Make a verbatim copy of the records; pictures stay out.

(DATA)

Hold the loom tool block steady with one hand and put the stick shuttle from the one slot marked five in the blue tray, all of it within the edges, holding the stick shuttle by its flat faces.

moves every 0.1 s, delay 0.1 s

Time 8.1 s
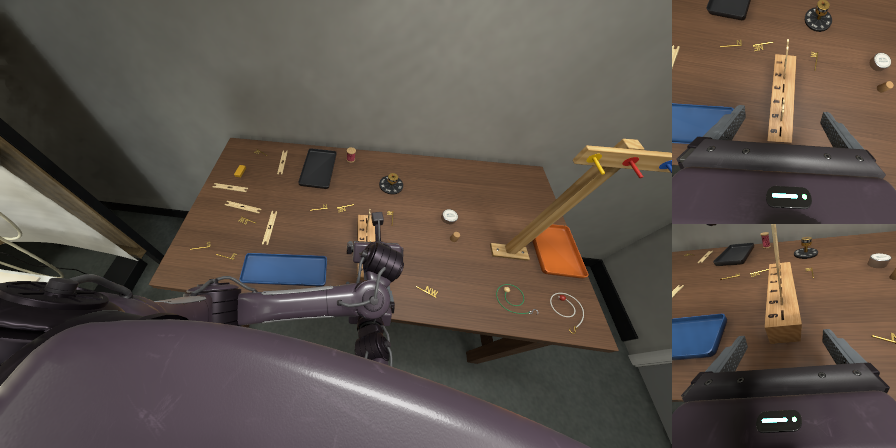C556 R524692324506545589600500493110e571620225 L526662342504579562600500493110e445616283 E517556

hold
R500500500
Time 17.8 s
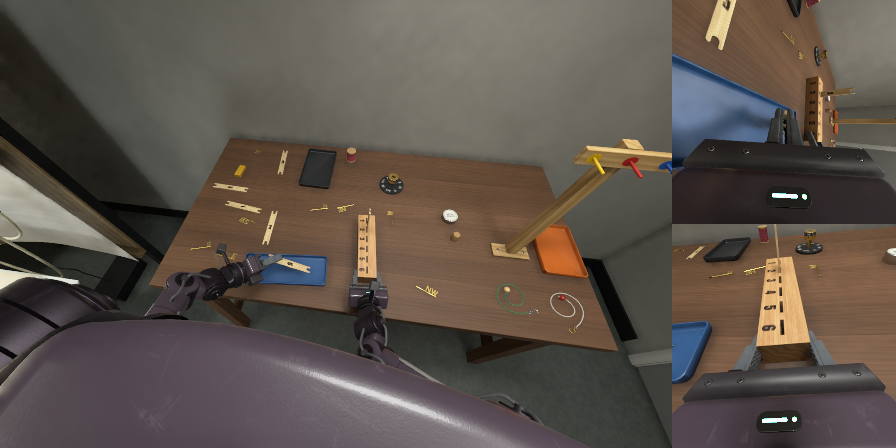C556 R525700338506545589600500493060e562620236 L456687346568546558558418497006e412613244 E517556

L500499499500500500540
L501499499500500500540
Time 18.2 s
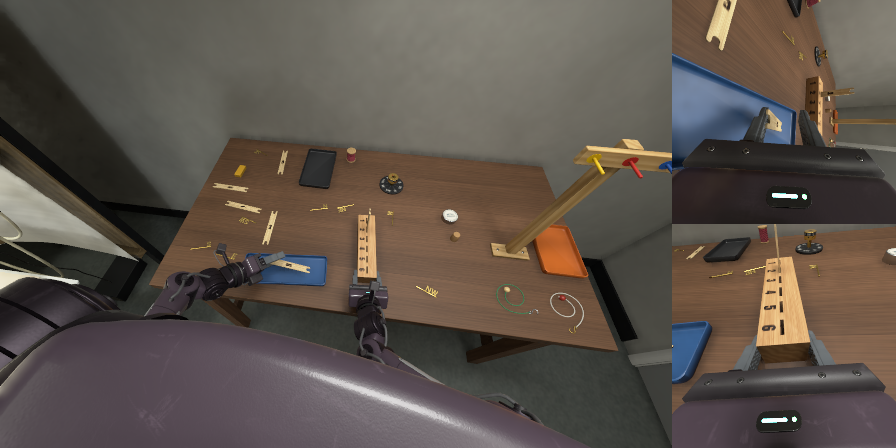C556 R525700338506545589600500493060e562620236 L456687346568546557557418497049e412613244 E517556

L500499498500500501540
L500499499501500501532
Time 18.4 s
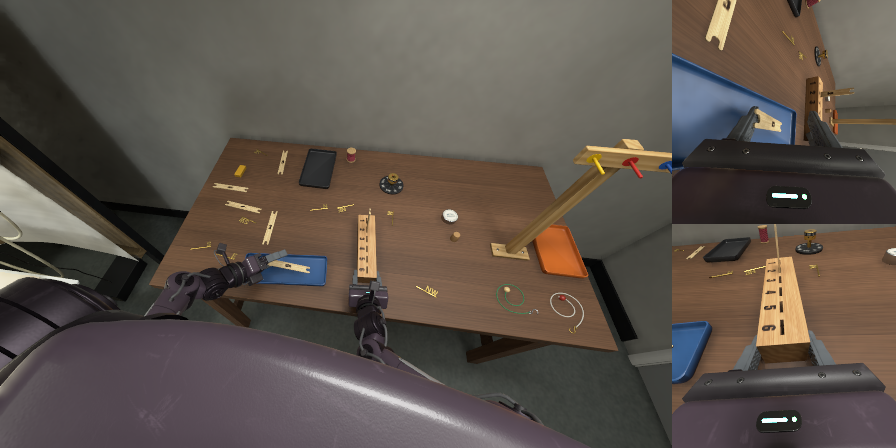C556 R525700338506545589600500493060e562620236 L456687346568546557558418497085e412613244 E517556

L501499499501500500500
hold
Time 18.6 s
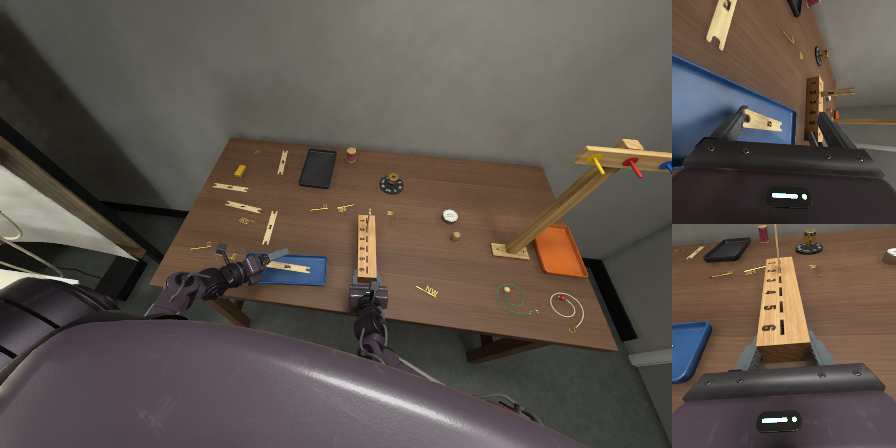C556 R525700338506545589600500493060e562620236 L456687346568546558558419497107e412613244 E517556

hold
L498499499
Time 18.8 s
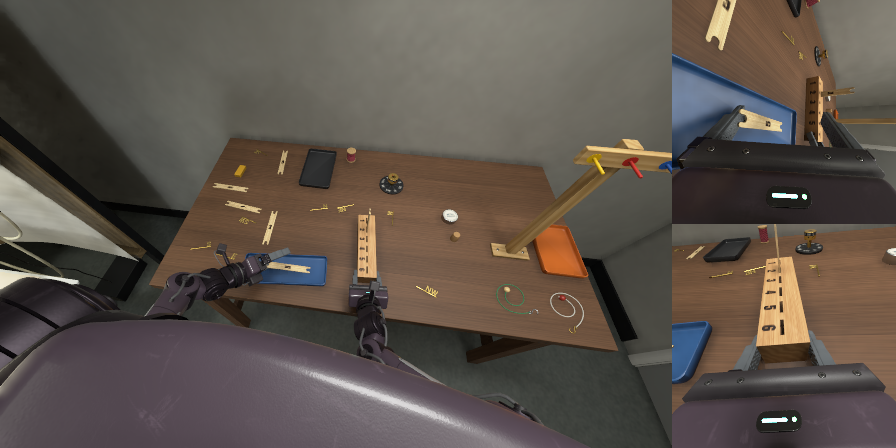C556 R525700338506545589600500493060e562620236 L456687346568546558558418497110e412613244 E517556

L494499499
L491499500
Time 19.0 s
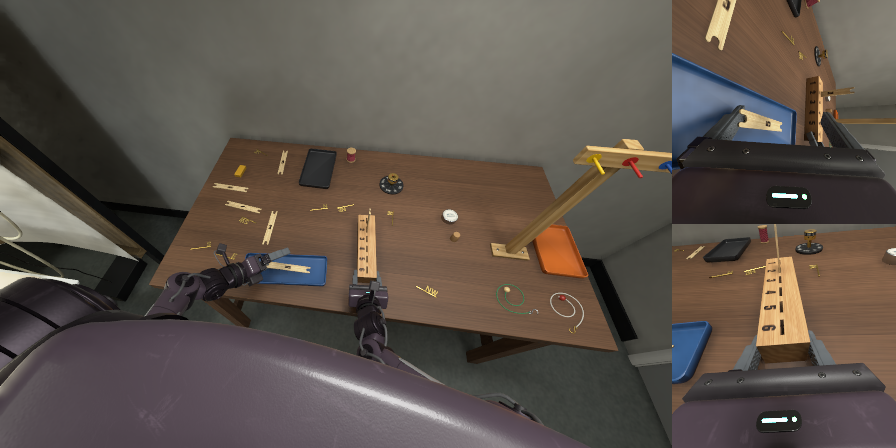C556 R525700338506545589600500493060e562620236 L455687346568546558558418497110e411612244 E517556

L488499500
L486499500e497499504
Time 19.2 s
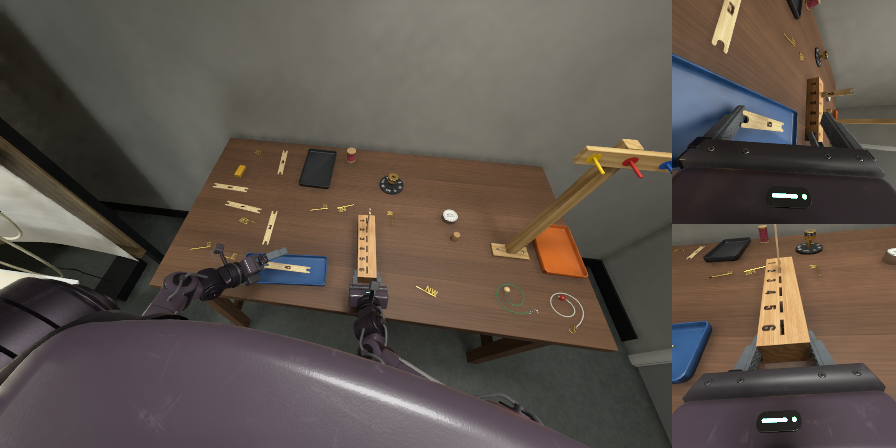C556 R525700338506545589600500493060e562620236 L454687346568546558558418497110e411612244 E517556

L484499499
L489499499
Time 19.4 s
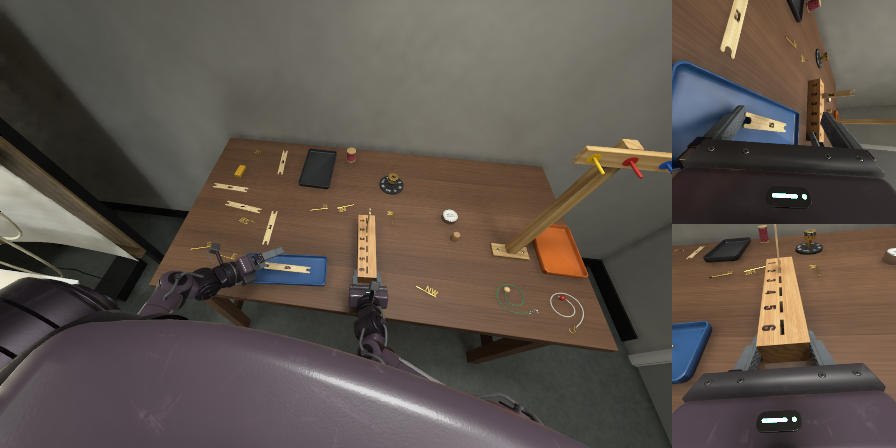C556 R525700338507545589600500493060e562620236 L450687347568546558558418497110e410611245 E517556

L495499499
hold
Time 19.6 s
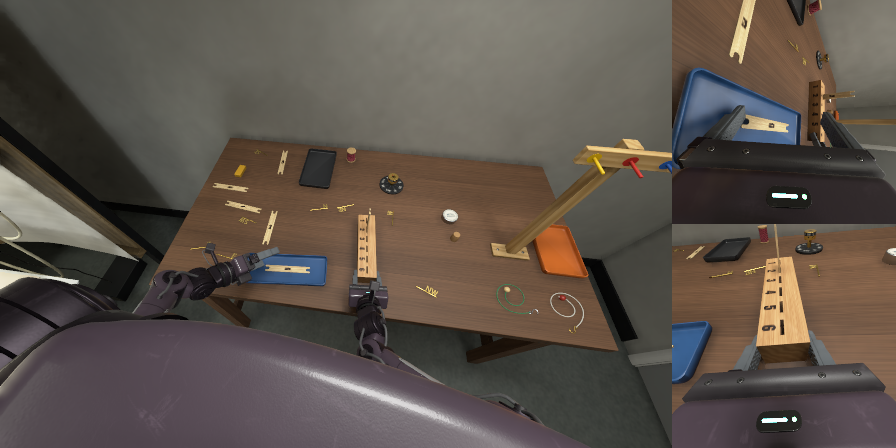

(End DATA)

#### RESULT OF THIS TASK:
Hold the loom tool block steady with one hand and put the stick shuttle from the one slot marked five in the blue tray, all of it within the edges, holding the stick shuttle by its flat faces.

moves every 0.1 s, delay 0.1 s

Time 8.1 s
C556 R524692324506545589600500493110e571620225 L526662342504579562600500493110e445616283 E517556

hold
R500500500
Time 17.8 s
C556 R525700338506545589600500493060e562620236 L456687346568546558558418497006e412613244 E517556

L500499499500500500540
L501499499500500500540
Time 18.2 s
C556 R525700338506545589600500493060e562620236 L456687346568546557557418497049e412613244 E517556

L500499498500500501540
L500499499501500501532
Time 18.4 s
C556 R525700338506545589600500493060e562620236 L456687346568546557558418497085e412613244 E517556

L501499499501500500500
hold
Time 18.6 s
C556 R525700338506545589600500493060e562620236 L456687346568546558558419497107e412613244 E517556

hold
L498499499
Time 18.8 s
C556 R525700338506545589600500493060e562620236 L456687346568546558558418497110e412613244 E517556

L494499499
L491499500
Time 19.0 s
C556 R525700338506545589600500493060e562620236 L455687346568546558558418497110e411612244 E517556

L488499500
L486499500e497499504
Time 19.2 s
C556 R525700338506545589600500493060e562620236 L454687346568546558558418497110e411612244 E517556

L484499499
L489499499
Time 19.4 s
C556 R525700338507545589600500493060e562620236 L450687347568546558558418497110e410611245 E517556

L495499499
hold
Time 19.6 s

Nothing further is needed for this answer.